Alors que la dette devrait atteindre 118 % du PIB à la fin de l’année, le gouvernement prépare le budget 2027 sous la pression. Chaque coup de frein déclenche une levée de boucliers sociale et politique, expliquent Philippe Juvin et Jean-René Cazeneuve
Alors que la France aborde la préparation du budget 2027 dans un contexte de fortes turbulences géopolitiques, la dette publique dépasse désormais 115 % du PIB, soit près de 3 500 milliards d’euros, et devrait franchir les 118 % d’ici la fin de l’année. Sa charge annuelle atteint 74 milliards agissant comme un nœud coulant sur nos finances publiques. Et pourtant, comme à chaque fois, au moment où il faudrait serrer les boulons, nous assistons à une levée de boucliers.
Ces trente dernières années ont consacré un étrange art de vivre à la française : ouvrir grand le robinet de la dépense publique sans jamais le refermer. Comme n’importe quel foyer ou entreprise, nous devrions savoir dépenser plus quand nous le pouvons, et moins quand nous le devons.
Le Fonds vert et MaPrimeRénov’ illustrent parfaitement ce vertige. En matière de transition écologique, le besoin est immense et vital, mais les contraintes budgétaires nous obligent à réduire la voilure. Alors que le Fonds vert n’existait pas en 2022, sa simple remise en question suffit à déclencher les accusations de « climato-négationnisme » chez les Verts, et de « scandale » à l’AMF. Peu importe l’efficacité réelle des dispositifs, peu importe les contraintes du moment.
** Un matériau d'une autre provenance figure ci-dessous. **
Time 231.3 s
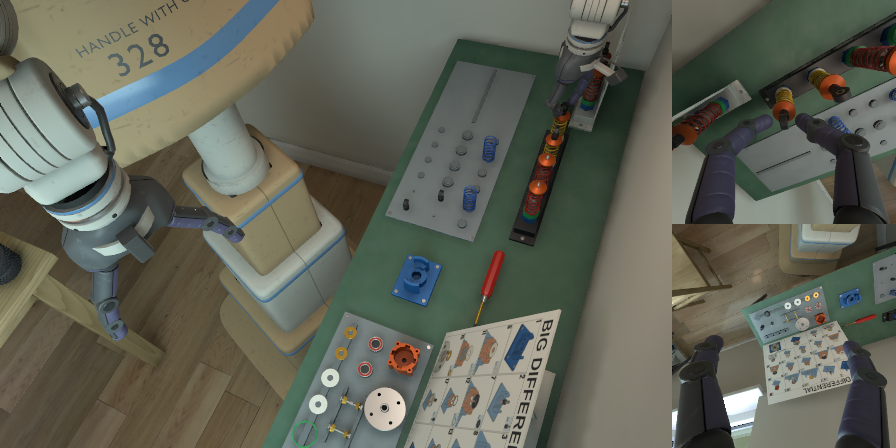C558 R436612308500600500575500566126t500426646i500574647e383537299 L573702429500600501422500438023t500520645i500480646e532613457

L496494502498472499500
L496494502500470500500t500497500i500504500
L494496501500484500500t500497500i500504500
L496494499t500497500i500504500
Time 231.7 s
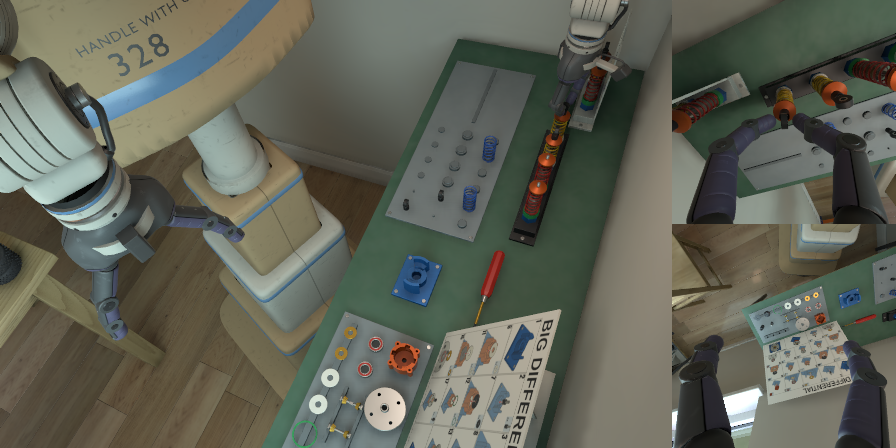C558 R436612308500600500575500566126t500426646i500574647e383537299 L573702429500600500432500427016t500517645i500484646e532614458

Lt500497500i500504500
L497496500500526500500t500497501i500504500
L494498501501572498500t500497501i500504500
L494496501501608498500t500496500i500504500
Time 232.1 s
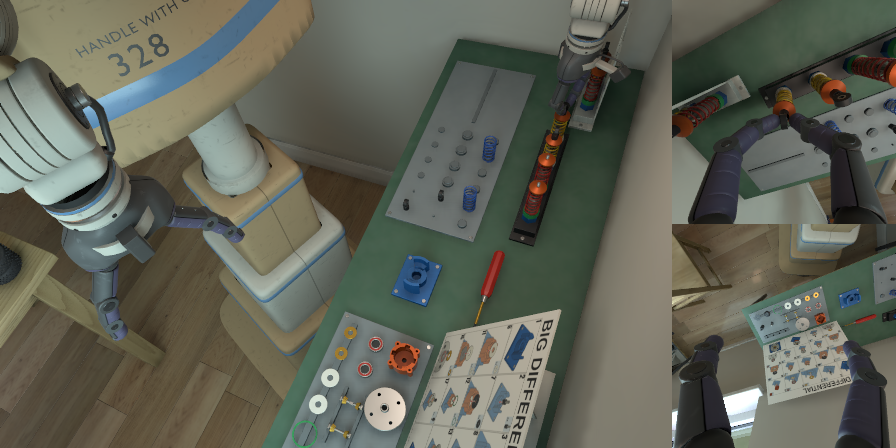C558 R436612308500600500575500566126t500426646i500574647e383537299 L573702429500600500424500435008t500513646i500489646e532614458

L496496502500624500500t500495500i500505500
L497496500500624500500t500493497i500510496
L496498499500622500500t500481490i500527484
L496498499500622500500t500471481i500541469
La dépense publique vieillit mal
Autre exemple, la France comptera 1,7 million d’élèves de moins d’ici dix ans. On pourrait en profiter pour adapter le nombre de classes et d’enseignants à une démographie scolaire en baisse. Que nenni ! La surenchère est ouverte pour privilégier exclusivement la réduction du nombre d’élèves par classe. Sans que les études sur le sujet soient convaincantes. Nous n’avons jamais eu aussi peu d’élèves par classe pour un niveau qui ne cesse de baisser.
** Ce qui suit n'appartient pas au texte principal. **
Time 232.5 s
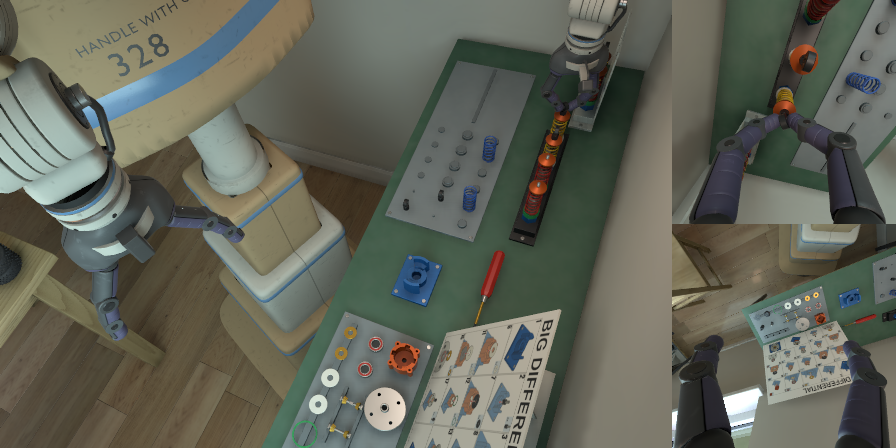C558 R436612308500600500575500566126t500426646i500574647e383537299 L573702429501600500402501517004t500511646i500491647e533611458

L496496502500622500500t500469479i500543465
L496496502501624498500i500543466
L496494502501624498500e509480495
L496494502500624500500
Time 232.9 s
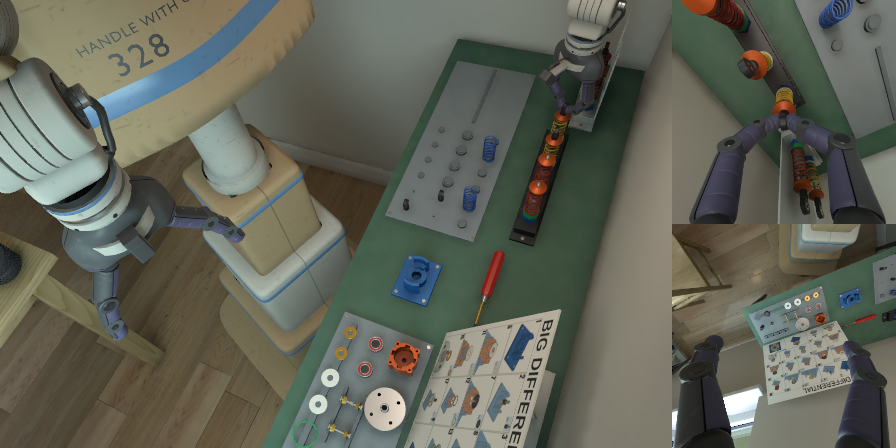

Ce phénomène a un nom : l’effet cliquet. Une fois enclenché, le mécanisme ne tourne que dans un sens. Chaque dépense crée ses bénéficiaires, chaque bénéficiaire crée ses défenseurs, et chaque défenseur transforme le moindre coup de frein en agression caractérisée.
La dépense publique a ceci de particulier qu’elle vieillit mal à la baisse. On s’y habitue vite.
Entre 2017 et 2024, le budget de la Culture a progressé de 25 %. En 2025, il recule de moins de 1 %. Cette réduction a été perçue comme un mépris de la culture, et non comme un geste de bonne gestion.
Faut-il rappeler le temps qu’il nous a fallu pour sortir du « quoi qu’il en coûte » ? Autant le soutien à notre pays était nécessaire, autant il nous a fallu un temps infini pour en sortir complètement.
Une large part de notre dépense publique est indexée : retraites, prestations sociales… Nos recettes, elles, ne le sont pas. Ce que nos débats budgétaires présentent fièrement comme des « économies » ne sont, dans la quasi-totalité des cas, qu’un ralentissement de la hausse. On ne dépense pas moins, on dépense un peu moins vite. La nuance est de taille, et l’euphémisme coûte cher.
Le point de référence n’est plus le besoin réel ni même le niveau absolu de la dépense, c’est ce qu’elle était l’année d’avant.
La France n’a pas seulement un problème de niveau de dépenses publiques. Elle a un problème de rapport à la réalité budgétaire. L’idée qu’une dépense engagée puisse être réduite, voire supprimée, sans que cela constitue ipso facto une faute morale, reste à peu près inaudible dans notre débat politique. Tant que cette conviction ne s’impose pas, les exercices budgétaires resteront ce qu’ils sont trop souvent devenus : de savantes discussions sur la vitesse à laquelle on continue de dépenser plus. Le vrai courage, en la matière, ne consiste pas à trouver de nouvelles recettes. Il consiste à dire simplement : nous avons moins d’argent, alors nous dépensons moins et mieux. Le budget 2027 nous dira si nous en sommes capables.